*Sara Johnson, PhD
Pro-Change Behavior Systems, Inc.
Demo-Interactive Presentation – Business Track
Saturday, Sept 29, 2012: 1:35 PM – 1:50 PM – Demo Pavilion

*Presenting Speaker

Multiple experts have underscored the need for more informed, engaged, and active health care consumers, but interventions aimed at promoting more active involvement in health care have had limited success with adoption, sustainability, or generalizability. Effective and scalable interventions that leverage cost effective and existing delivery channels are needed. This demonstration will showcase the Proactive Health Consumer Program (PHC)–an interactive, mobile-optimized computer-tailored intervention (CTI) and dynamic web portal that promotes personal responsibility for health and health care by promoting: informed decision making; shared decision making between patients and health care providers; financially responsible use of health services; and engaging in ongoing wellness activities.
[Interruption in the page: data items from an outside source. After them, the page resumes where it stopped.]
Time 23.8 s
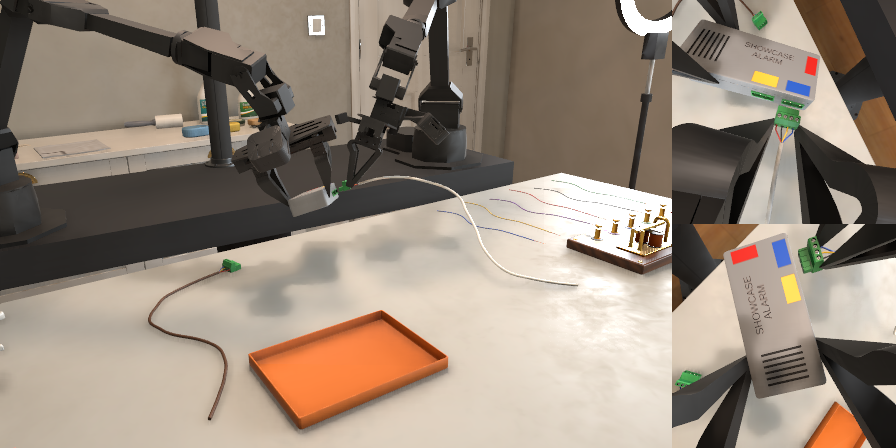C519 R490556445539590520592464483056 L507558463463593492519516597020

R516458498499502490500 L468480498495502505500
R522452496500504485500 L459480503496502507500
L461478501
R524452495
The program targets consumers in their roles as patients, purchasers, and providers of health care.
PHC is based on the Transtheoretical model (TTM), a leading model of behavior change that allows the tailoring of interventions to users’ readiness to change. Embedded in the program is a tailoring software engine that provides evidence-based behavior change messages for each participant based on his or her responses to reliable and valid assessments of behavior change variables, including readiness to change, perceived benefits and barriers, and self-efficacy. The portal is then dynamically built for each user. Tailored behavior change interventions of this nature are the key to bridging the gap between providing information and ensuring it is used.
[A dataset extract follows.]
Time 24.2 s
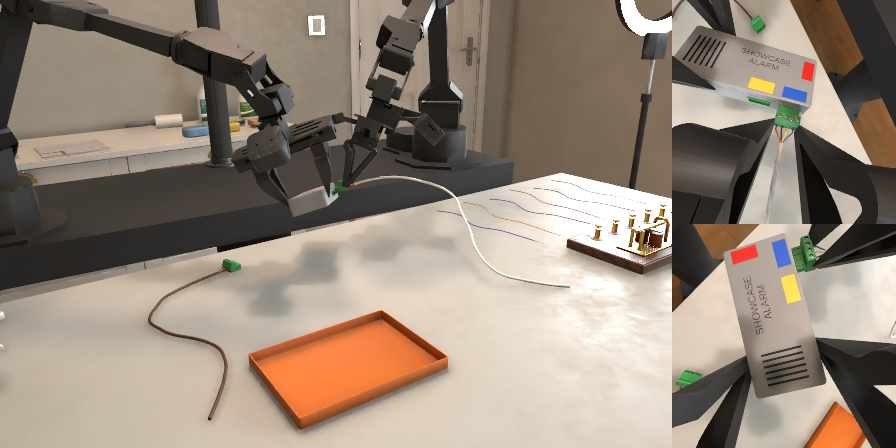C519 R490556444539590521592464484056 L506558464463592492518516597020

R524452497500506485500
Many of the activities are designed to assist the patient in maximizing the time available in their visit and communicating effectively with a busy health care provider. One interactive tool allows the patient to type in questions or concerns he or she might want to talk about with his/her doctor and rank them in the order of importance. The rank order can be changed as new issues arise. The list can be printed and taken to a doctor visit. In another activity, an interactive script maker gives the patient ideas about how to communicate with the doctor about 17 common issues (e.g., discussing an embarrassing topic). The scripts can be modified, printed or emailed to a health care provider. Thus patients are being assisted in getting ready to share in decision-making, being provided with tools to facilitate that participation, building listening and speaking skills, and interacting with activities to assist them in maximizing their visits and overcoming barriers to their participation—all without additional burden on the health care provider.
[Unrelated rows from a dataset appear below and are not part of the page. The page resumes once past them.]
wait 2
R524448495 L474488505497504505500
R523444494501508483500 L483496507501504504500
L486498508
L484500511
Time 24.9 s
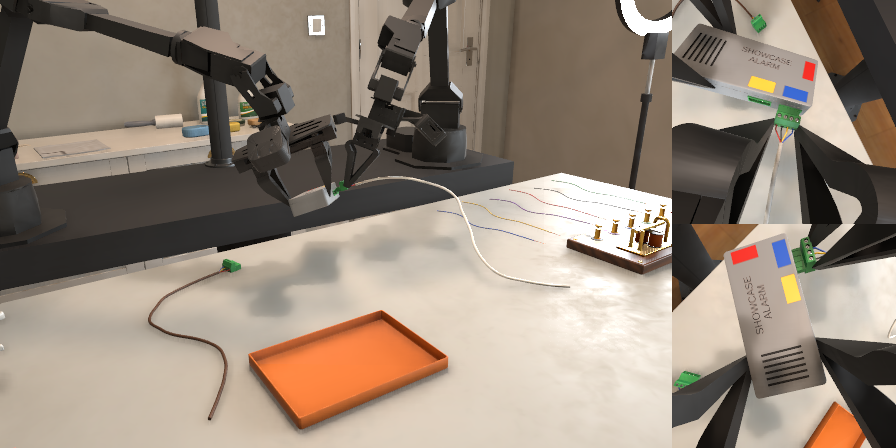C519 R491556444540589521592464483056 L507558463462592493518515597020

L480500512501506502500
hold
Feedback is dynamically updated for the user each time he or she returns to the program. The PHC program has the capacity to send individually tailored text messages to participants that provide both a reminder to return to the program and a behavior change communication that could increase use of appropriate change strategies. Sample text messages will be shared.
The PHC program can also be linked to other databases, benefit management systems, or electronic health records for seamless implementation. Planned deployment channels include community health centers, health insurers deploying consumer drive health care plans, employers, or primary care practices implementing a patient centered medical home model.